With the advent of __HIDDENCAT__, I've been wondering about using hidden categories to create indexes. My initial hope with Wikipedia was that we could reorganize categories so that categories could function as broad indexes of single attributes such as "People", "Films", "Bridges", etc... and hide all the intersection categories of parents. Later, if and when category intersection was implemented, all the hidden categories would no longer be needed. However, implementing major changes seems to be near impossible in a project as large and set in its ways as Wikipedia. There is just too much resistance to change. If category intersection was implemented there would be an technical compelling reason to make the change, but short of that upgrade, it seems like a very difficult -- if not impossible -- sell.

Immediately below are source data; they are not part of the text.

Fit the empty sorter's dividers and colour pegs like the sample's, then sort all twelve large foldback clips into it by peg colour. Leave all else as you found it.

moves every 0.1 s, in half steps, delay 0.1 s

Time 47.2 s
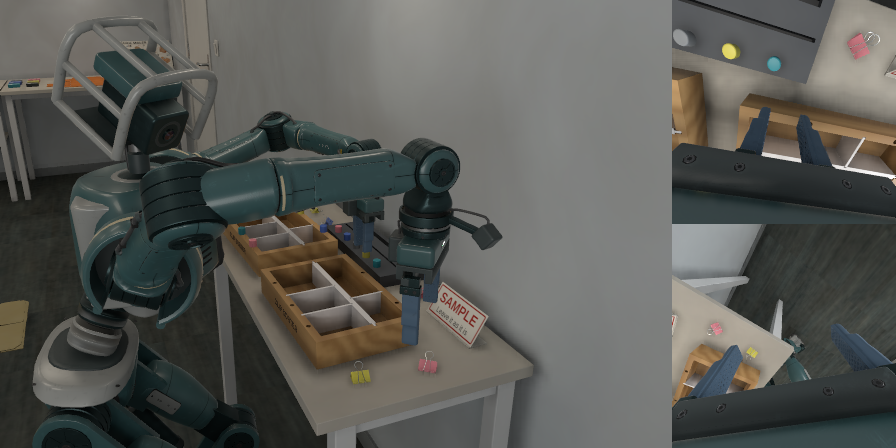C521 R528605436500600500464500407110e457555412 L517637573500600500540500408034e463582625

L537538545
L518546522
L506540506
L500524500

It really bothers me (and others, especially librarians), that Wikipedia is not indexed. You cannot find a master index of People, places, books, films, etc... To find anything you have to know in advance, where it is subcategorized. This only works if you know where to browse, and it is your desire to only browse in a small well-defined place. One of the big joys of libraries is the ability of finding things you didn't know about in broad swaths of knowledge. This ability is often lacking in Wikipedia because of categories being constantly broken into smaller pieces. For example, If I want to browse through the bridges in Europe, I have to look at a category for each country separately, and in some countries (like the UK) I have look at one for each county. It is just too difficult and time consuming a task to be a pleasurable leisurely browse.

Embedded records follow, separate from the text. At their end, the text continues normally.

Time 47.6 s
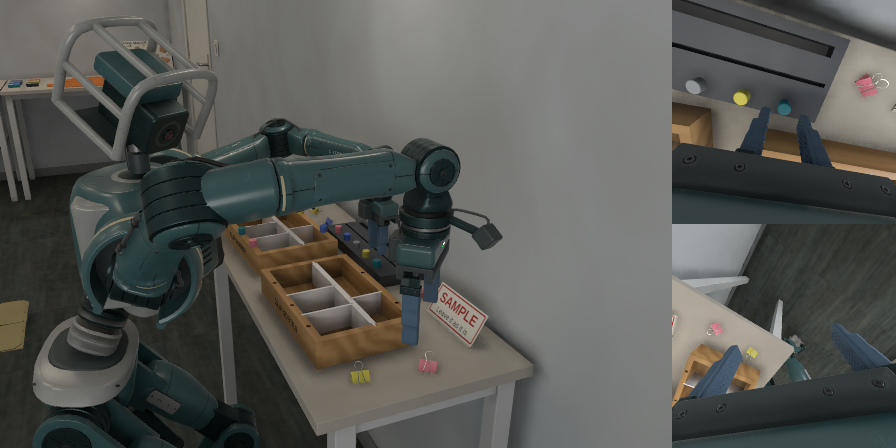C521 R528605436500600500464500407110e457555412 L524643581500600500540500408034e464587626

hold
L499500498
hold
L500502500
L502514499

So I've been thinking of alternative approaches. One possibility is to use hidden categories to create index categories. For instance, [[Category:Index-Films]] could contain all films, [[Category:Index-People]] could contain all people, etc... However, this would be difficult to maintain because the categories would be hidden, and it would take a tremendous amount of work to populate these categories. It seems crazy to have people doing all the mindless busywork necessary to create categories like these. That is why we have computers.
This is where developers come in...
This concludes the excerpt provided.